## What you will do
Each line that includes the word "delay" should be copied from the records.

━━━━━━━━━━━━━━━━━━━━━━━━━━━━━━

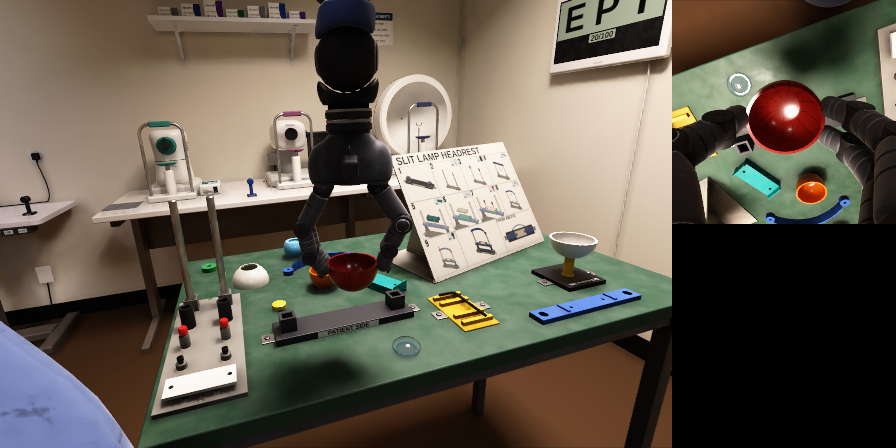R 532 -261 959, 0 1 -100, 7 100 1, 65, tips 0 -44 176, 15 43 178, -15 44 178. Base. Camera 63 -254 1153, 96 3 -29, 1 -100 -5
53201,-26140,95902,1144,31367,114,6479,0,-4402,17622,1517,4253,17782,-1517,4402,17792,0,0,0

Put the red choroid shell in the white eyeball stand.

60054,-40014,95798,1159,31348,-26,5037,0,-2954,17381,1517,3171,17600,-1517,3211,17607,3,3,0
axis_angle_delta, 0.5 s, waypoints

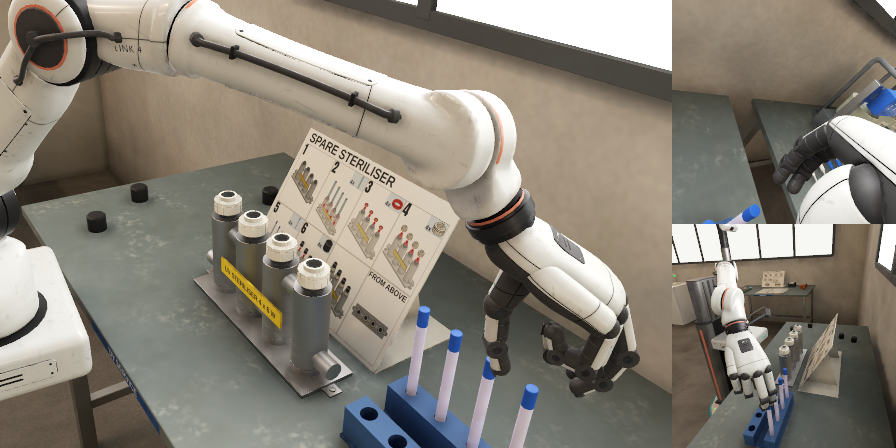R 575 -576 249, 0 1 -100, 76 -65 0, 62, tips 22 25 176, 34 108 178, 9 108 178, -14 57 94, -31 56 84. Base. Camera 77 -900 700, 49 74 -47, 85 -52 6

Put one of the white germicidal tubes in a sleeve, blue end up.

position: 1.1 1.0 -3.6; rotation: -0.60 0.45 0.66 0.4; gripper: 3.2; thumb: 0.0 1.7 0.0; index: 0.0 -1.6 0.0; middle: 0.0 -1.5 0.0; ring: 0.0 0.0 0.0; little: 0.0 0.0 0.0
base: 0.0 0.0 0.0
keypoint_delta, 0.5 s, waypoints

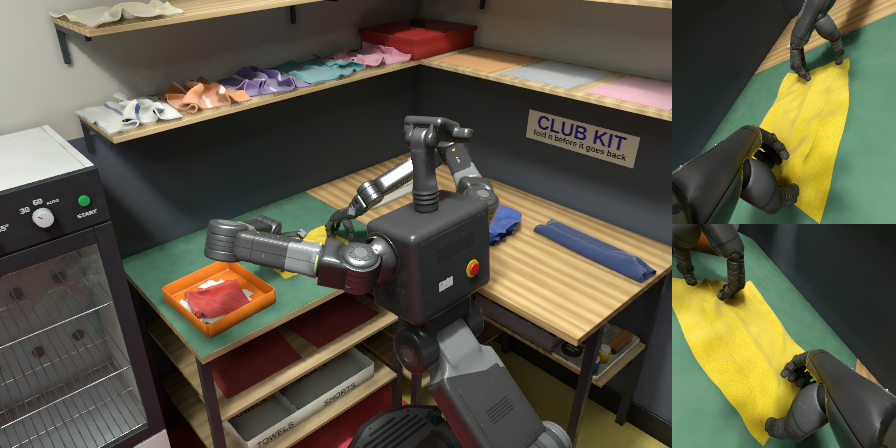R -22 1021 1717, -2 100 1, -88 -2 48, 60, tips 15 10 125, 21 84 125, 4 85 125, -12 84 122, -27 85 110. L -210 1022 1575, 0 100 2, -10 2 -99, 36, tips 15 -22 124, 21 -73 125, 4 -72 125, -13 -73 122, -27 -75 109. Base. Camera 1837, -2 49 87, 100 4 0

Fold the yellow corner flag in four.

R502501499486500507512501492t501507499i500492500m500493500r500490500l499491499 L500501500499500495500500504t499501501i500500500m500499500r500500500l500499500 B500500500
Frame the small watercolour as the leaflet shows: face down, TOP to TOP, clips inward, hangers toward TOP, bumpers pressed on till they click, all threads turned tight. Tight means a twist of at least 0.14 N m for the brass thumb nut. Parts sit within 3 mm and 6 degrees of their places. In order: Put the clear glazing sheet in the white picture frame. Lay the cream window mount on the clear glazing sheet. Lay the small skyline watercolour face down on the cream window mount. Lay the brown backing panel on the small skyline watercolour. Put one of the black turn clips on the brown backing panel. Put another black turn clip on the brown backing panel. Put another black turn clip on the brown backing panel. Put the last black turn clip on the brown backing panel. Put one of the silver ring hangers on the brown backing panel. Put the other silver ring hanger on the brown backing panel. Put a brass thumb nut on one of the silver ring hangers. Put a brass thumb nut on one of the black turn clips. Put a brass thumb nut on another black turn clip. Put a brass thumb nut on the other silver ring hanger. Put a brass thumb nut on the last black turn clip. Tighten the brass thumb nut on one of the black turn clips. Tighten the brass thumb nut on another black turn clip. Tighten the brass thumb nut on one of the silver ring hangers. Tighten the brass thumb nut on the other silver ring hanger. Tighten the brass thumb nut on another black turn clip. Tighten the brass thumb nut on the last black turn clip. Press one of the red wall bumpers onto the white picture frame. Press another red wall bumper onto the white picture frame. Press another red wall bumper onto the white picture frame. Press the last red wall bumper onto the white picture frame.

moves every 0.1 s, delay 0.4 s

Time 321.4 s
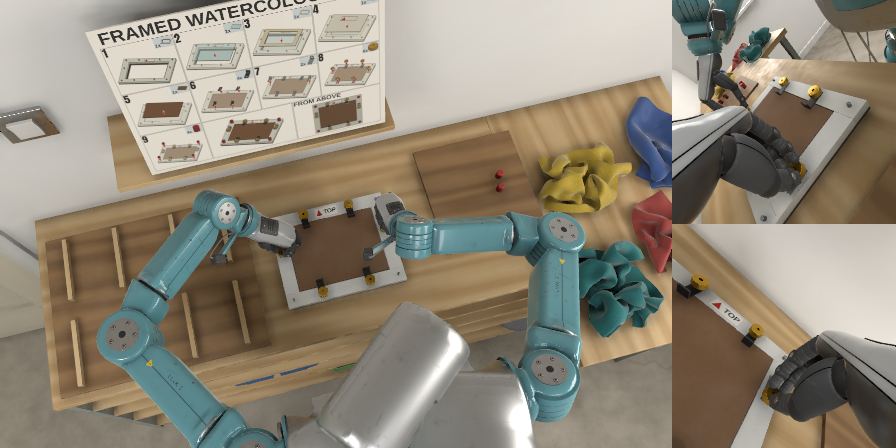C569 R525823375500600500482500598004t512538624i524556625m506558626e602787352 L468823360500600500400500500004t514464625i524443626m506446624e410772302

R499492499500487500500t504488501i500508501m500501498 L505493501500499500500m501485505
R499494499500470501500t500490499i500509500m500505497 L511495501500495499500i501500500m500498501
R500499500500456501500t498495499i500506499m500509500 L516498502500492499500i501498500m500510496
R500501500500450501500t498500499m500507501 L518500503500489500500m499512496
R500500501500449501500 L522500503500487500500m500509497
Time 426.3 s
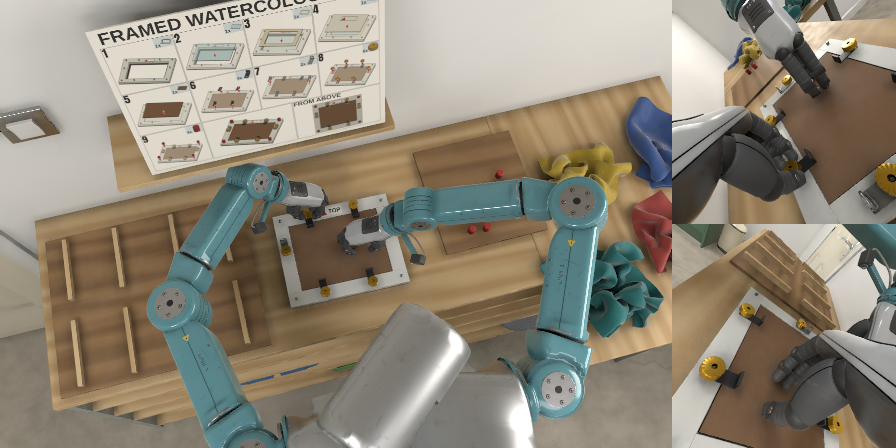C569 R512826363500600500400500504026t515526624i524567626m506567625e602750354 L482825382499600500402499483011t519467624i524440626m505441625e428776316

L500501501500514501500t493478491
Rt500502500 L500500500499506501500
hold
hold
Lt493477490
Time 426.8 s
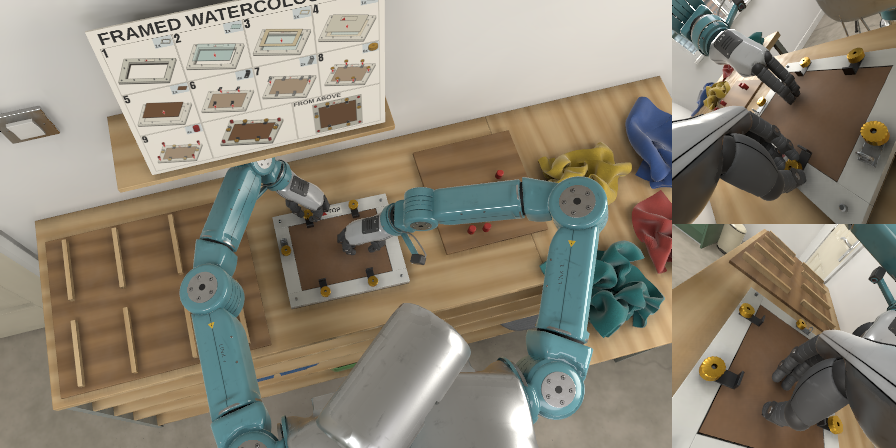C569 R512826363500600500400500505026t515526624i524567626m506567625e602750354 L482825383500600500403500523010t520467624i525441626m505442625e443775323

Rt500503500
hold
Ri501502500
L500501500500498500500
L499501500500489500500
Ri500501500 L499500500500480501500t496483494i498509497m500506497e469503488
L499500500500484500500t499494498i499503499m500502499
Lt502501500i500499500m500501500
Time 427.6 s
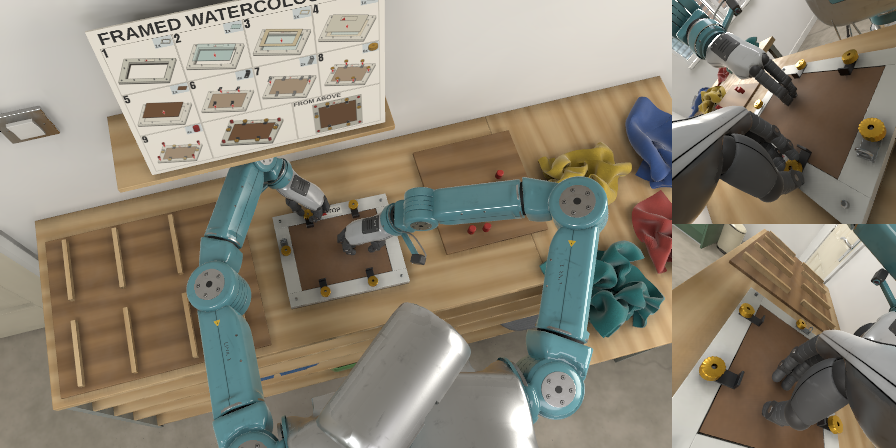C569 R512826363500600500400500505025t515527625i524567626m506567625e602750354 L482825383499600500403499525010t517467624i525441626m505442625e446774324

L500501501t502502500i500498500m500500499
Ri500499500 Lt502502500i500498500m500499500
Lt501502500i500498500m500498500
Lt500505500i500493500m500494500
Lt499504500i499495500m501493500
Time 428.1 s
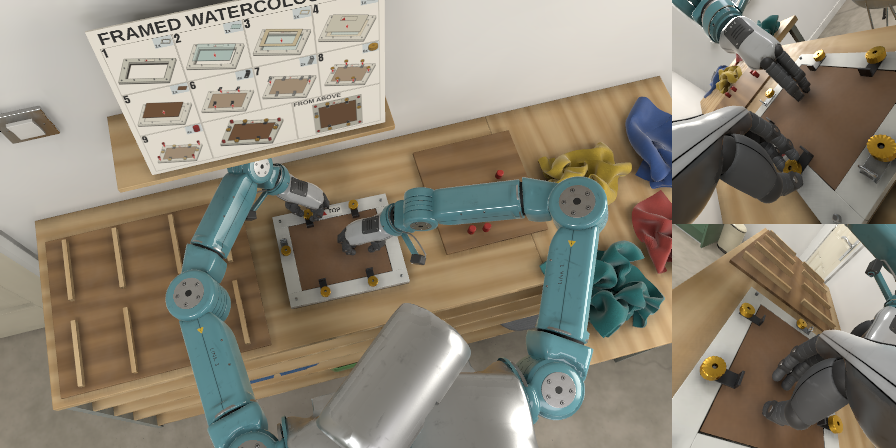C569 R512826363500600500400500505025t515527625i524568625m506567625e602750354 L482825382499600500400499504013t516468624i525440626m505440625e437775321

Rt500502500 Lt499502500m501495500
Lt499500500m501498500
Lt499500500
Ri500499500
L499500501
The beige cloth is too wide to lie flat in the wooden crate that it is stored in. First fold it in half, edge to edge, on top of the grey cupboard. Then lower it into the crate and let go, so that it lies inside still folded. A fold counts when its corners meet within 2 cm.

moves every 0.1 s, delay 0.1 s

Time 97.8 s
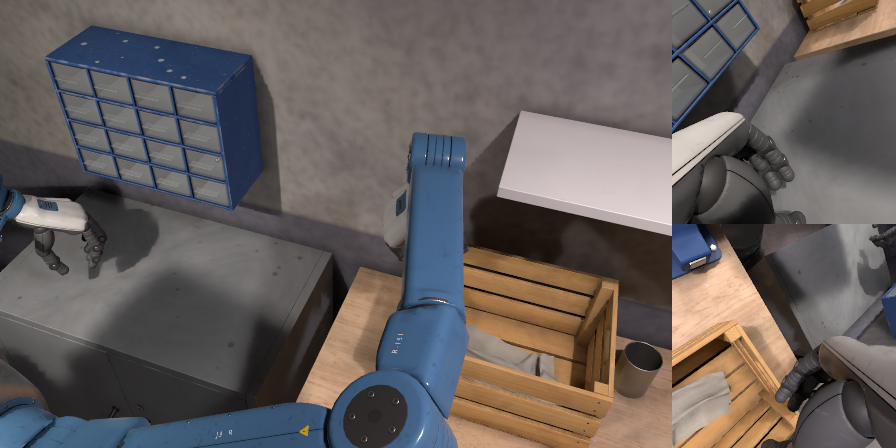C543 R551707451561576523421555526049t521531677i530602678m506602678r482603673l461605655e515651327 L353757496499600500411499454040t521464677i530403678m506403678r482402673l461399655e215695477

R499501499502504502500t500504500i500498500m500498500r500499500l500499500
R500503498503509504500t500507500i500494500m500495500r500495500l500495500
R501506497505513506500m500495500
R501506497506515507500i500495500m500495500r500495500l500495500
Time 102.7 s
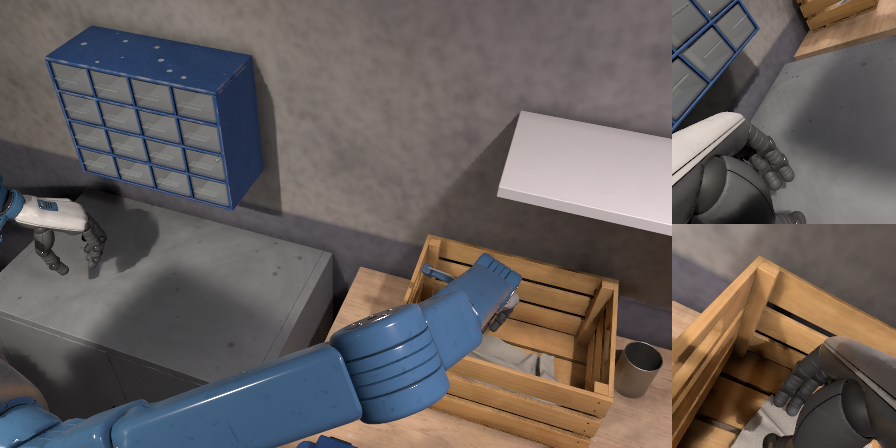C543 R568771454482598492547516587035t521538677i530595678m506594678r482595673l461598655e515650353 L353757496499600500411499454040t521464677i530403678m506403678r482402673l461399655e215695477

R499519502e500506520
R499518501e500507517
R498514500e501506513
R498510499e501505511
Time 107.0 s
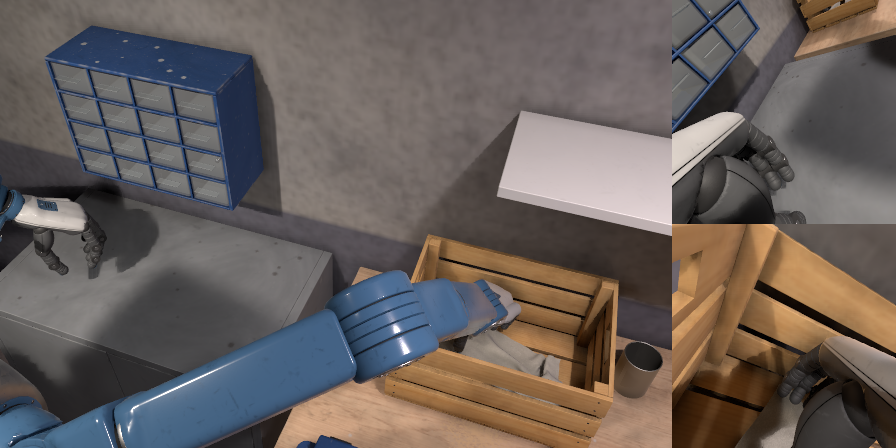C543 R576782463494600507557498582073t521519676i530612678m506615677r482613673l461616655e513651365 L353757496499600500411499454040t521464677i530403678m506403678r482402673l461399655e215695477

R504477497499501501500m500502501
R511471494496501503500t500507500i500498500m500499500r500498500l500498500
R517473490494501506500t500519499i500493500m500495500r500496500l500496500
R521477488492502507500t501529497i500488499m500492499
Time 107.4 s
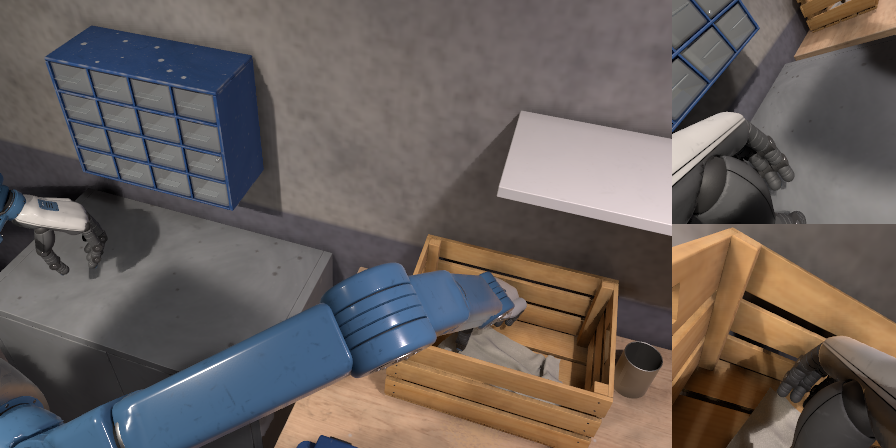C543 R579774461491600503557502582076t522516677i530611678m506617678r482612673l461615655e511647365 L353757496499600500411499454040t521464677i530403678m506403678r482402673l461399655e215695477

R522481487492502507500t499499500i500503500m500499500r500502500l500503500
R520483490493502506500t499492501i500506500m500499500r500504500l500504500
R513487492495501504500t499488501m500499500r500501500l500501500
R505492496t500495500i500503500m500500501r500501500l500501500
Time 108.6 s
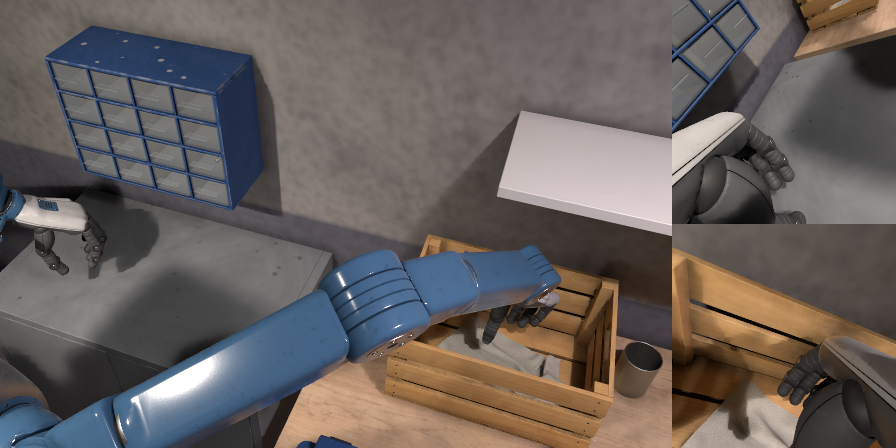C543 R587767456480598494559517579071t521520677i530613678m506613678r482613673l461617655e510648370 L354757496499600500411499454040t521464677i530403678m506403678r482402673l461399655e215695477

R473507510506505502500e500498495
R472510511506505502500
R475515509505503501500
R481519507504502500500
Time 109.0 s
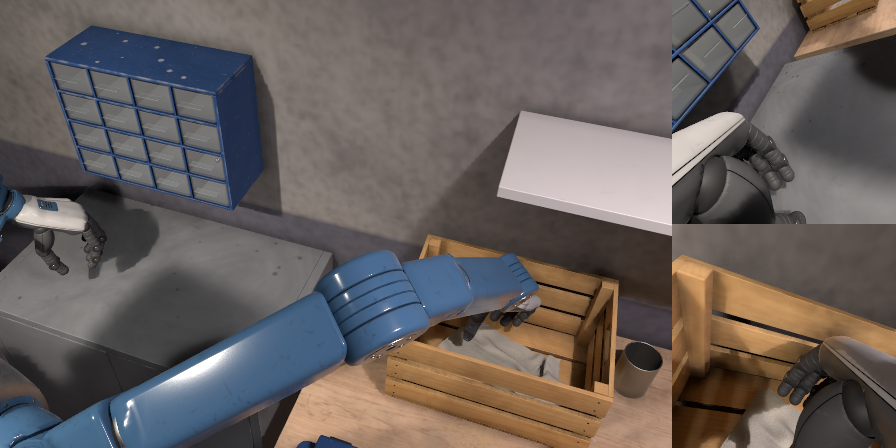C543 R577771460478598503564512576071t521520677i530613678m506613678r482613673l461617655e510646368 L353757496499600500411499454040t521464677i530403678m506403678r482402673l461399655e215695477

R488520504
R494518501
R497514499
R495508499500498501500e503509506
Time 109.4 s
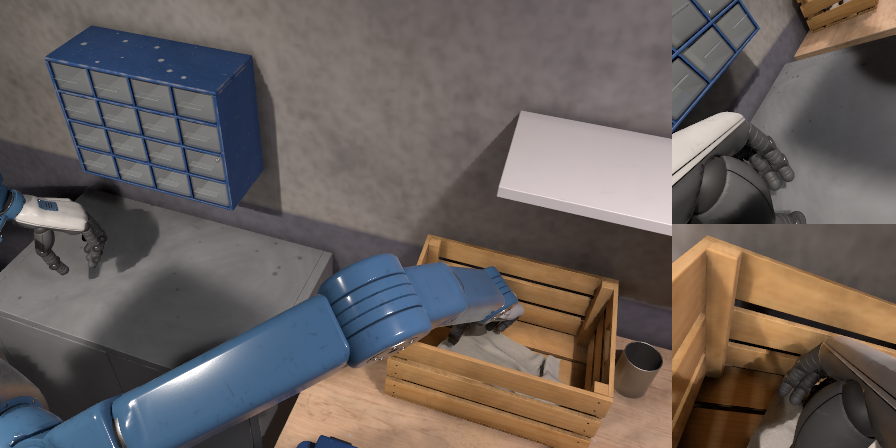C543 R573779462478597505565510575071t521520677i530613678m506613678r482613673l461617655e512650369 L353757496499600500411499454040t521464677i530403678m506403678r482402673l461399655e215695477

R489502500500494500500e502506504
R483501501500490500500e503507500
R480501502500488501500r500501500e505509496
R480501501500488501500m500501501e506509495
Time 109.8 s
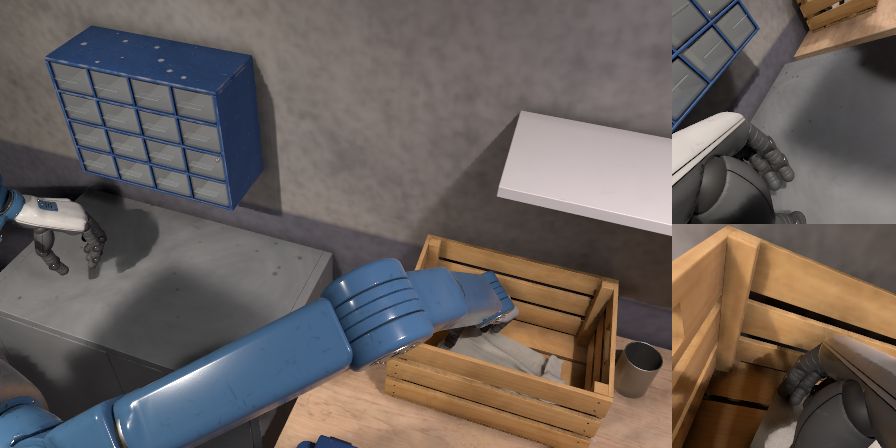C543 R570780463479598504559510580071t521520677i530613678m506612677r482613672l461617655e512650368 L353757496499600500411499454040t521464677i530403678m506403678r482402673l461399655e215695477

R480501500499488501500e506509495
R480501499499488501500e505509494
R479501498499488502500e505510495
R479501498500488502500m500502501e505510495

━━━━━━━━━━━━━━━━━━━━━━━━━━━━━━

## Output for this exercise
moves every 0.1 s, delay 0.4 s
moves every 0.1 s, delay 0.1 s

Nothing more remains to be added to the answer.